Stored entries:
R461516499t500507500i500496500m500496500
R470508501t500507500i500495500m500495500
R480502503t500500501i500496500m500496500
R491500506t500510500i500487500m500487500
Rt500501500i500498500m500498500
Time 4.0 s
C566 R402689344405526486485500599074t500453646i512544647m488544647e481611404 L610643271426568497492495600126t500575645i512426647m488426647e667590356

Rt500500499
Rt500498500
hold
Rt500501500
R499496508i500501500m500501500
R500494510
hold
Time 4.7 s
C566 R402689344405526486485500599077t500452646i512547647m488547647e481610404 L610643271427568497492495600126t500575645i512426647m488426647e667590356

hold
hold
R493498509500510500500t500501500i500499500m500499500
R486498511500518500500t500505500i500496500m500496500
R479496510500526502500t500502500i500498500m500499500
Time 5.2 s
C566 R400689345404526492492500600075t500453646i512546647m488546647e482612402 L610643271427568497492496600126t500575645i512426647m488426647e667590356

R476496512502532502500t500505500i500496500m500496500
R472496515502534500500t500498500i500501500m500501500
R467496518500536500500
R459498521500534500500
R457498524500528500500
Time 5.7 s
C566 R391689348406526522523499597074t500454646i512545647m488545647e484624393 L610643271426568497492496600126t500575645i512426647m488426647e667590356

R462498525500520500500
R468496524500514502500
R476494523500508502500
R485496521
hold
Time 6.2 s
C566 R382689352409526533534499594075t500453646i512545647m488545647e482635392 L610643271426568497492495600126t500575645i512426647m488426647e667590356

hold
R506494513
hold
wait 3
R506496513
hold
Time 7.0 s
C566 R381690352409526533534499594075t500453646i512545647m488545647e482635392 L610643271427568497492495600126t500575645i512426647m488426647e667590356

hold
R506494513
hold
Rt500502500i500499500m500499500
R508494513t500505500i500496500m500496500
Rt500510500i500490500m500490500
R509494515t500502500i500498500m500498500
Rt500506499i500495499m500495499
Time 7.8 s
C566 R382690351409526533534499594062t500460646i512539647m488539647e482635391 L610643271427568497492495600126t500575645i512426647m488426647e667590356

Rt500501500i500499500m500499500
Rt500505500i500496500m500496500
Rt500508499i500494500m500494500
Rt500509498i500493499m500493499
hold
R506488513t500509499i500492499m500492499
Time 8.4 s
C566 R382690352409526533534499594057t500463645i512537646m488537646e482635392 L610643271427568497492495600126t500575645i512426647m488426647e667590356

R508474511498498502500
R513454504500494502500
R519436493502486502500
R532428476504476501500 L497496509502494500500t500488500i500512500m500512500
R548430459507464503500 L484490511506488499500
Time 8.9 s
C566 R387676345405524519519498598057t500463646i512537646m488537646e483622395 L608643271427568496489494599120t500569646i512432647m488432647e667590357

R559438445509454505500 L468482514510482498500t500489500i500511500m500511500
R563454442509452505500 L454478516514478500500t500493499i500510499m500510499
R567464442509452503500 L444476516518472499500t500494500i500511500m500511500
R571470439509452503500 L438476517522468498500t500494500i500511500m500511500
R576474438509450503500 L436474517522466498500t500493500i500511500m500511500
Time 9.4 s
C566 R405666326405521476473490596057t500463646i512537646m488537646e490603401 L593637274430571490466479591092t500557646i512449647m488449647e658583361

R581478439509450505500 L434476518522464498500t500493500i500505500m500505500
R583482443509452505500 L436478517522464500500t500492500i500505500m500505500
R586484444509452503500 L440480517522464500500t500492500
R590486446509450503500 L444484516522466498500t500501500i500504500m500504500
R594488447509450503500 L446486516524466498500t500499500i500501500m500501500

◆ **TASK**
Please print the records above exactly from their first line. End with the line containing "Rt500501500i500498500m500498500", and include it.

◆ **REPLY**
R461516499t500507500i500496500m500496500
R470508501t500507500i500495500m500495500
R480502503t500500501i500496500m500496500
R491500506t500510500i500487500m500487500
Rt500501500i500498500m500498500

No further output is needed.